Thomasina Miers’ tartiflette with jersey royals and pancetta. Photograph: Yuki Sugiura/The Guardian. Food styling: Valerie Berry.

A celebration without spuds is really no celebration at all. Whether you keep things humble with nothing but butter or go for something more performative, choosing the right variety of potato for the job is essential, as is the addition of fat and salt. “They’re the three things that make potatoes amazing,” says Elliot Hashtroudi, head chef at Camille which opened in Borough Market, London, last month. Chips are the prime example, though that’s not to say potatoes should be confined to a side: “They’re always the bridesmaid, but never the bride, so make a main out of them for Easter,” Hashtroudi says.

With the long weekend falling earlier than usual this year, you’d be hard pushed to better a tartiflette. You’ll need waxy potatoes, plus the usual creme fraiche, onions, lots of garlic, white wine and reblochon cheese, but Hashtroudi would “put a spin on things” by swapping the traditional lardons for smoked eel. “Cheese, potatoes, a bit of wine: you can’t really go wrong,” he says. “A simple side salad with that, plus chocolate for after.”

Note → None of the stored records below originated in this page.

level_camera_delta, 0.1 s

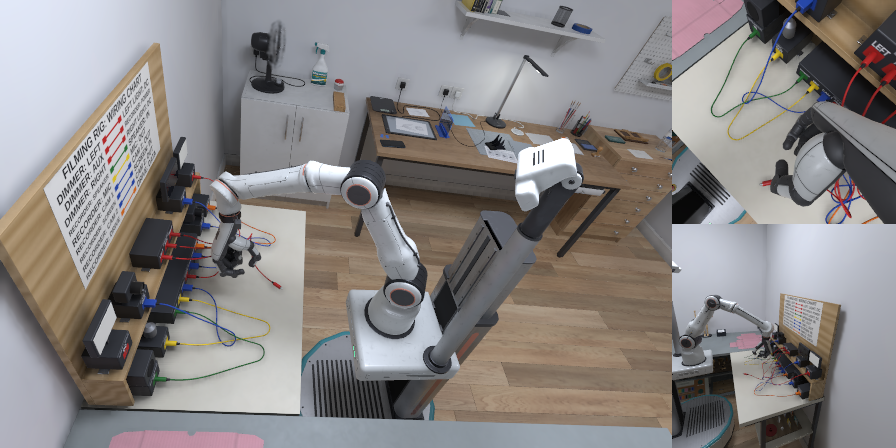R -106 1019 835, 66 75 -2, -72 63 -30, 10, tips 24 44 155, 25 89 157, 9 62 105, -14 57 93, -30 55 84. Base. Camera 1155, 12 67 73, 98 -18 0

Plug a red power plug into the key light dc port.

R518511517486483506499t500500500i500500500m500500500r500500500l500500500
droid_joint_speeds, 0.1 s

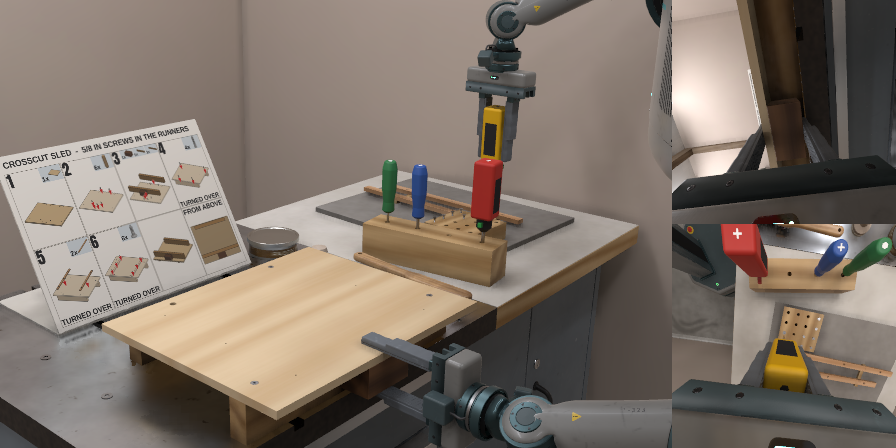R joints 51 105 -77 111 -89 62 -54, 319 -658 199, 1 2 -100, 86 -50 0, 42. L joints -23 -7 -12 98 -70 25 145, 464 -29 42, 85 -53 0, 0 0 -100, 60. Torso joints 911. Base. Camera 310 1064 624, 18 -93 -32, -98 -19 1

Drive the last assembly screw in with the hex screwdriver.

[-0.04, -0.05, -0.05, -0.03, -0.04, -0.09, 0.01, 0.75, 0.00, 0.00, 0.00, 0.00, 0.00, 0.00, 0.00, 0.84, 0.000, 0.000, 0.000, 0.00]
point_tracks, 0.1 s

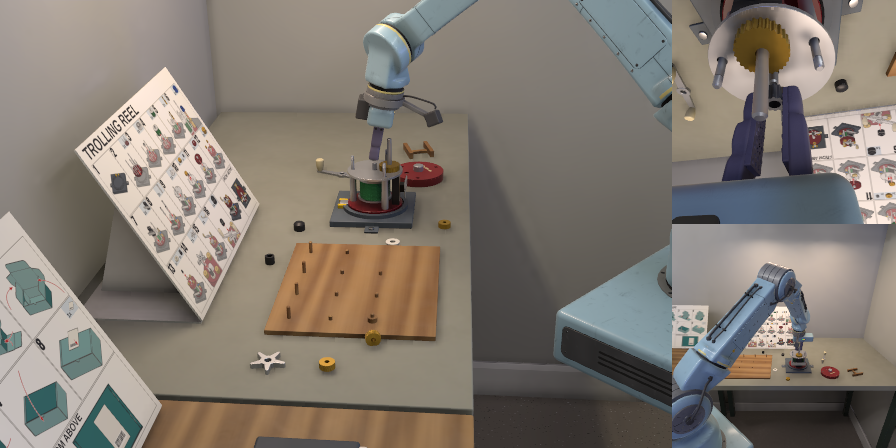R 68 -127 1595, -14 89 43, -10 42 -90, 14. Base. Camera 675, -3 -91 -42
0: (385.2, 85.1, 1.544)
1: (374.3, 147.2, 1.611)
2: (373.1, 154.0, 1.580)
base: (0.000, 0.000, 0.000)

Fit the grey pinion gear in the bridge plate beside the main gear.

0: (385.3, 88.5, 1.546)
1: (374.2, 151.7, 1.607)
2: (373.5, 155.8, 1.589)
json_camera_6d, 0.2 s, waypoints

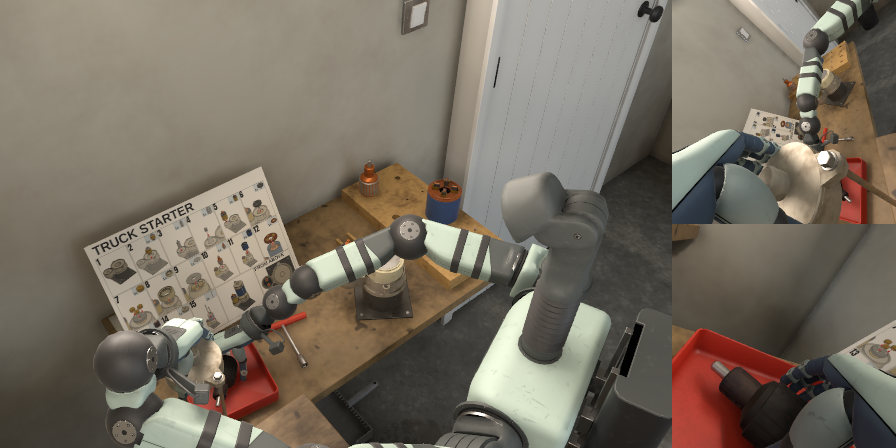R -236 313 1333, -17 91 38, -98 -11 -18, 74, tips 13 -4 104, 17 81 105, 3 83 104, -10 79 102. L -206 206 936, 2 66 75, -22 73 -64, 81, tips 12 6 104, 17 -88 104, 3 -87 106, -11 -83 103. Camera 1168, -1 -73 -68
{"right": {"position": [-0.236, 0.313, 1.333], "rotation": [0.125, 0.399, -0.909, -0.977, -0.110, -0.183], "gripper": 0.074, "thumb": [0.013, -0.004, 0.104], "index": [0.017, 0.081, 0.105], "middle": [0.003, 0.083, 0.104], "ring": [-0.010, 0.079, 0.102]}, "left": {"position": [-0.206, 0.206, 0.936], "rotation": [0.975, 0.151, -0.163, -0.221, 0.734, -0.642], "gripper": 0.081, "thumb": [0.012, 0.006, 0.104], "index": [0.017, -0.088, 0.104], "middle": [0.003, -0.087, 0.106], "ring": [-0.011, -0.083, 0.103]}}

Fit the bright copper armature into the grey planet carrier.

But back to sides, of which potatoes are “arguably the most important”, according to chef Claude Bosi. “They can be prepared in so many ways, so why stick to the usual boiled, fried or roast?” He’s not kidding, either: at his new bouchon Joséphine in west London, there’s an entire PDT (that’s pomme de terre) section on the menu, with options from pommes duchesse to puree. But it’s gratin dauphinois that Bosi would serve at Easter: “Creamy, dreamy, delicious.” Bring to a simmer a litre each of whole milk and double cream, plus two garlic cloves, two rosemary sprigs, a little thyme, and some salt and pepper, then leave to cool to room temperature. Meanwhile, peel and slice four large desiree potatoes, ideally on a mandoline, then soak them in the milk and cream mix for 20 minutes. “Pour some of the liquid into an oven dish, then make a layer of sliced potatoes covering the entire surface, season and pour in more of the liquid.” Bosi repeats that process twice more, before finishing with enough liquid to come 1cm above the potatoes. “Then just bake at 190C (170C fan)/375F/gas 5 for 45 minutes to an hour, until cooked through, golden and bubbling.”

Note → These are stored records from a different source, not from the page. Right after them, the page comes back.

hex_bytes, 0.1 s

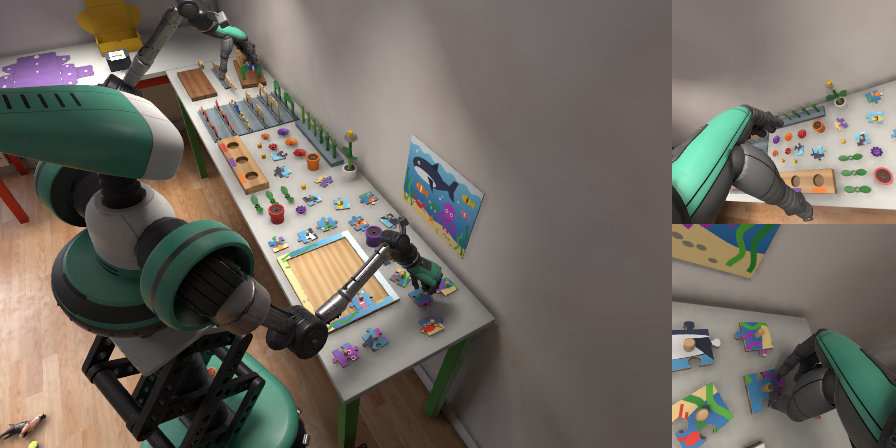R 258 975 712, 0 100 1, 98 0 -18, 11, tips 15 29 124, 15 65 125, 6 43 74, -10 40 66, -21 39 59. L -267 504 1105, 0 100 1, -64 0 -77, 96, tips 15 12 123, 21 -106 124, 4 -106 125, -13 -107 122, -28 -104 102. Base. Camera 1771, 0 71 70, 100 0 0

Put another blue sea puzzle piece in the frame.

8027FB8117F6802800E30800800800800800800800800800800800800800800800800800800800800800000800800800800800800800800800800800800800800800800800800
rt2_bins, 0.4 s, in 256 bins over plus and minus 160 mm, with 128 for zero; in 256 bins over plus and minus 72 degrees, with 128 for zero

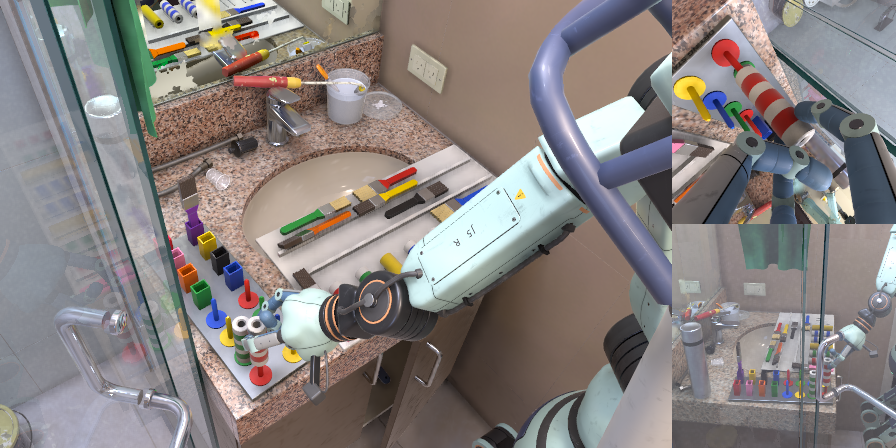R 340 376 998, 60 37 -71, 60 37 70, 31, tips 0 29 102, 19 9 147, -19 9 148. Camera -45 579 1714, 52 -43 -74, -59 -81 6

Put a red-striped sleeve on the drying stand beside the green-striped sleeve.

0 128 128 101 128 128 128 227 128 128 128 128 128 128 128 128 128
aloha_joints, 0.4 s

It’s also never too early to consider barbecuing. “I love smoking or grilling potatoes,” says chef Michael Robins of Sune in east London. Currently he’s on a ratte kick (the small, buttery French variety): he steams or boils them in salted water with bay leaves and peppercorns until they’re nice and soft. “You can even do this the day before [in which case, drain well and keep in the fridge].” When it’s time to eat, toss the spuds in oil, season and get them on a hot barbecue. “You just need a little char on the skin and to warm them through,” he says. Then it’s just a matter of tossing them with olive oil, a big squeeze of lemon and some chopped dill: “So simple, but so nice.”

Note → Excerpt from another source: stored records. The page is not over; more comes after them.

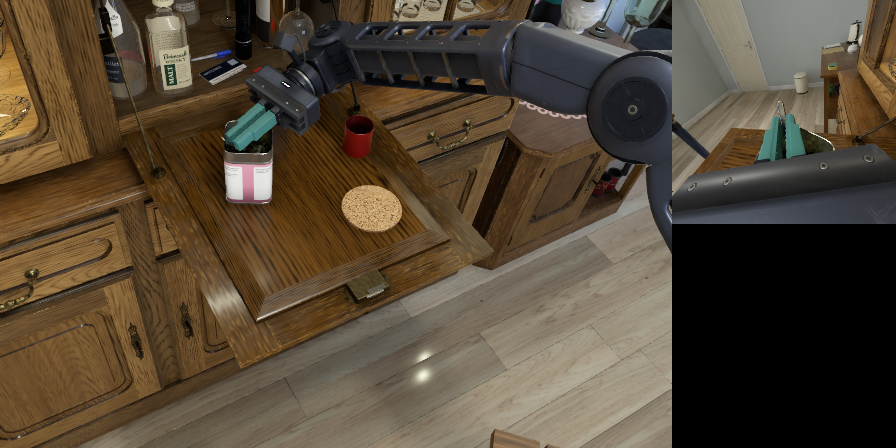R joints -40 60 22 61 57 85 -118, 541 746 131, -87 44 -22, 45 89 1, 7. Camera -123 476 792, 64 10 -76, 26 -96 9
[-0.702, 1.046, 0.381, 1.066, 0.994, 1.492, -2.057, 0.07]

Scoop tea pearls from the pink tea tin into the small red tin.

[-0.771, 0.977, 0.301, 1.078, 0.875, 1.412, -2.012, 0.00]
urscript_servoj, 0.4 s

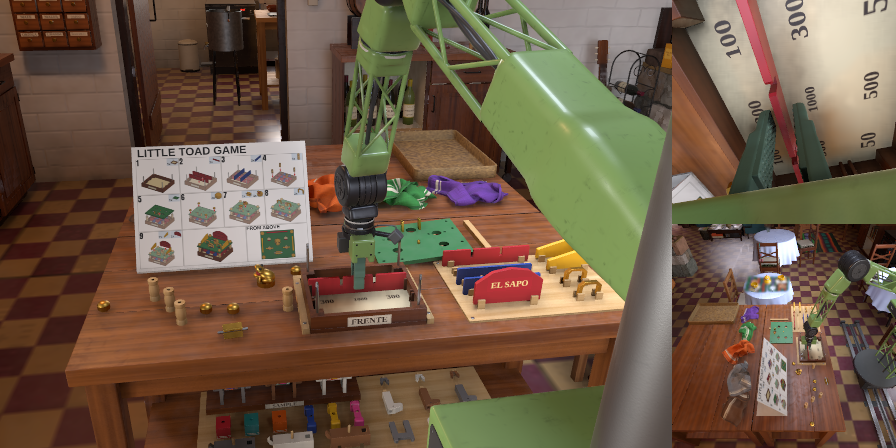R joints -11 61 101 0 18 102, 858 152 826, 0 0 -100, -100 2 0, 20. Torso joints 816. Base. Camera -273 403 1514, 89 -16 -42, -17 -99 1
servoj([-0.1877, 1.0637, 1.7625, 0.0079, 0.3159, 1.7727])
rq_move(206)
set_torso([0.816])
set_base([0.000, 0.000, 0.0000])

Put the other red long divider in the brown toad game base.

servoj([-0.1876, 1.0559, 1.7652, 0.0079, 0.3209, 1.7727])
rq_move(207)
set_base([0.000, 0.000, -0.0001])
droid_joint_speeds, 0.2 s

The other brilliant thing about potatoes is that they’re a great vehicle to take on spices, too, says Ayo Adeyemi, executive chef at London’s Michelin-starred Akoko. He would, however, go slightly off-piste with sweet potatoes (yes, they’re a root, not a tuber), adding cayenne, ground ginger, smoked paprika, garlic and onion powder. “Once braised in chicken stock, they take on a wonderful flavour that would be a tasty addition to Easter lamb.”